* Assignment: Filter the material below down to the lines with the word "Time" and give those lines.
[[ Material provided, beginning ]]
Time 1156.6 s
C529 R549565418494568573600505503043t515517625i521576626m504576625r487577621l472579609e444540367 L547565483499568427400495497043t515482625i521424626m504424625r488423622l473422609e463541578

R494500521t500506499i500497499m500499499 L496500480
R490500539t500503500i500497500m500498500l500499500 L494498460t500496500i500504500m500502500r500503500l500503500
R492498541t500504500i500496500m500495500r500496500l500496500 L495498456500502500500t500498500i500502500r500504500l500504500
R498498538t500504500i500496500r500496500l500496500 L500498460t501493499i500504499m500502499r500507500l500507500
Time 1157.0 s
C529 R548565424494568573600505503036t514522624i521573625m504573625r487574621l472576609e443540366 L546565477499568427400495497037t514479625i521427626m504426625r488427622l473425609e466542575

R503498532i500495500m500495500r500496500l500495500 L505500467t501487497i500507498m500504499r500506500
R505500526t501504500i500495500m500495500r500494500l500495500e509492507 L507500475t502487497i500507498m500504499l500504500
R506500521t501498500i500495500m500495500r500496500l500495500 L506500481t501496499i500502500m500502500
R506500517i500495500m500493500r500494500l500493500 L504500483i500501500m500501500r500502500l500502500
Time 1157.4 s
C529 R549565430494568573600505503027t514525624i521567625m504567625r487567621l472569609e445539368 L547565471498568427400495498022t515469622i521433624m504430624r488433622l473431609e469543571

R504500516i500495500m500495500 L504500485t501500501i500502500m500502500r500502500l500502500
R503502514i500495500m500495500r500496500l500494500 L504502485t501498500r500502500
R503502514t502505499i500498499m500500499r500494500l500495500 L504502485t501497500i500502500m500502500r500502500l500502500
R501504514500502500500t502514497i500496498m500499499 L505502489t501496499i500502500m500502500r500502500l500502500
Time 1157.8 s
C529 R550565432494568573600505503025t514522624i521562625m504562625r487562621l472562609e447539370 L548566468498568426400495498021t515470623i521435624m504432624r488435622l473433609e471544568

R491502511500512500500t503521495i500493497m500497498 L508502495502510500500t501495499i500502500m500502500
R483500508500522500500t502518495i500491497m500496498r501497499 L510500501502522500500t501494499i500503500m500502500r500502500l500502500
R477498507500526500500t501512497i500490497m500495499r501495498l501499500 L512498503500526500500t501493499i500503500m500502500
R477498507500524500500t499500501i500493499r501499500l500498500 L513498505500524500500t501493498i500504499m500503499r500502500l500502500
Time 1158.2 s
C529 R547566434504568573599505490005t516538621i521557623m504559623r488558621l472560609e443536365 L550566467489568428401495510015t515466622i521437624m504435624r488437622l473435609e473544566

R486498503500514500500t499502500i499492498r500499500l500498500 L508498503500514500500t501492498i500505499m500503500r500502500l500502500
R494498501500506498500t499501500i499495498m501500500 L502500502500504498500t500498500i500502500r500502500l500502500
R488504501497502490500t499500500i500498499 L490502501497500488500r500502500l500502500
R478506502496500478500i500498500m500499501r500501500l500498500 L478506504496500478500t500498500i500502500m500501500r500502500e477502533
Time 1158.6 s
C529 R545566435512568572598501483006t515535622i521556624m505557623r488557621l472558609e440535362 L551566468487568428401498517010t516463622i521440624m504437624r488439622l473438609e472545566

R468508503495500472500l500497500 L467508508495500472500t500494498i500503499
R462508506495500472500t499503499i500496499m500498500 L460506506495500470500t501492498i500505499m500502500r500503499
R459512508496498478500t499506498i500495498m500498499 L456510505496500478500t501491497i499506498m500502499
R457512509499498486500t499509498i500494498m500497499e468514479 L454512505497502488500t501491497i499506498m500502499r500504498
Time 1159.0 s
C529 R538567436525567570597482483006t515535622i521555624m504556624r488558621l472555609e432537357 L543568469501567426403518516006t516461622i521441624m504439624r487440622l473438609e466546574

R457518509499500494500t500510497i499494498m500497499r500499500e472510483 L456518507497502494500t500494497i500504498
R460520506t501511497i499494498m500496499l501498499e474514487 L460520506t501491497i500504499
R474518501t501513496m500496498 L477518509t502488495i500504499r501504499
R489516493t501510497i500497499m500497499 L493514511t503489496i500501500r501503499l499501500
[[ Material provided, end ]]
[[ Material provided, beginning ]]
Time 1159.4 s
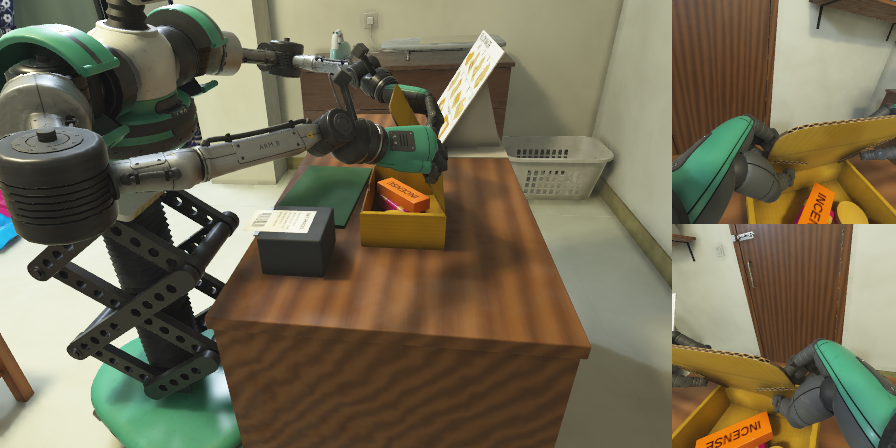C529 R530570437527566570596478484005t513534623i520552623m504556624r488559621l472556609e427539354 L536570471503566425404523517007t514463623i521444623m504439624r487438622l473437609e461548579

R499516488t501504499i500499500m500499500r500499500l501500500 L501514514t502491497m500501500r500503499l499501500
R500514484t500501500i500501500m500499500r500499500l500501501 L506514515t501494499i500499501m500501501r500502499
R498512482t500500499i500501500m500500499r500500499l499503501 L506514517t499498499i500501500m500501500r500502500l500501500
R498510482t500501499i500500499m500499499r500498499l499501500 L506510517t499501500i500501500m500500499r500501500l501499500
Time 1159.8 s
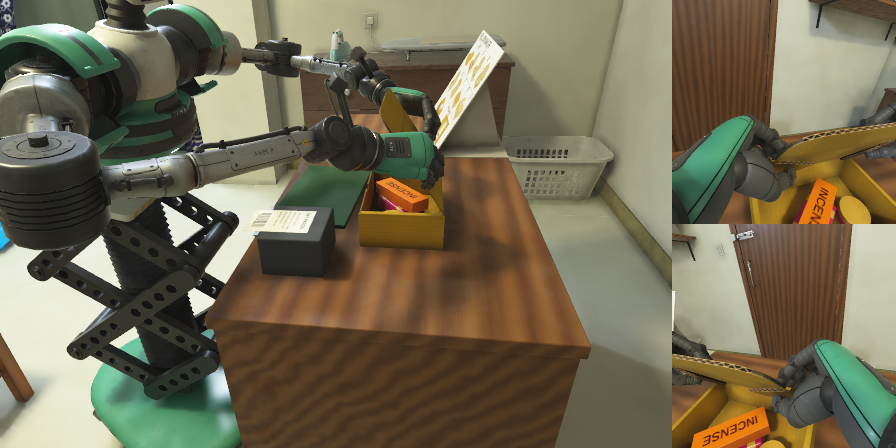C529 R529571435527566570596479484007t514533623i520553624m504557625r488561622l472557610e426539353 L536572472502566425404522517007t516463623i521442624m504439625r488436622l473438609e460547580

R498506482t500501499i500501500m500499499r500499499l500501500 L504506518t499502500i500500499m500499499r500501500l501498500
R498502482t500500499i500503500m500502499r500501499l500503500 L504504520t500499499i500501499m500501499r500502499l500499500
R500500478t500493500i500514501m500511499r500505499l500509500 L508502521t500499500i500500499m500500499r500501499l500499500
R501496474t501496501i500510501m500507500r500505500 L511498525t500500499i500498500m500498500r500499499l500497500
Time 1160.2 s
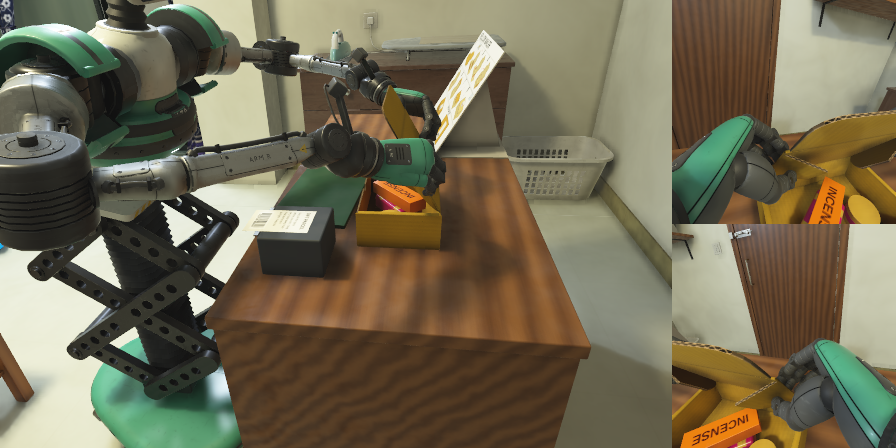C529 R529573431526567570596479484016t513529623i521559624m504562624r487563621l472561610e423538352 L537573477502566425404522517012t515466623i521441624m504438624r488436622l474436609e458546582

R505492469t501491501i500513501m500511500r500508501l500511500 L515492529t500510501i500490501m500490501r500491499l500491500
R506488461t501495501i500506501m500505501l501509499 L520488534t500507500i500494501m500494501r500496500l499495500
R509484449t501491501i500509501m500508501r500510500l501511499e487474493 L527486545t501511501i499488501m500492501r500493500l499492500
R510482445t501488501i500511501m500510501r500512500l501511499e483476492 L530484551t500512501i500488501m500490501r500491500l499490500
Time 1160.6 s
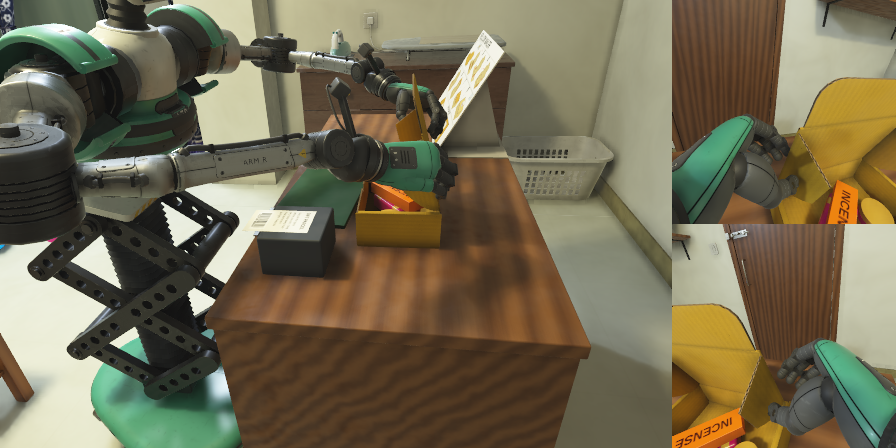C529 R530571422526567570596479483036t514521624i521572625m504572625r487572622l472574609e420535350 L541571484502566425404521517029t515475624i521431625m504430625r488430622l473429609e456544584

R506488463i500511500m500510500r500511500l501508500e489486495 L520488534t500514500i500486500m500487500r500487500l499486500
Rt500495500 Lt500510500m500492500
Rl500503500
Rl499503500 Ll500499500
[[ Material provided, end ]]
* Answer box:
Time 1156.6 s
Time 1157.0 s
Time 1157.4 s
Time 1157.8 s
Time 1158.2 s
Time 1158.6 s
Time 1159.0 s
Time 1159.4 s
Time 1159.8 s
Time 1160.2 s
Time 1160.6 s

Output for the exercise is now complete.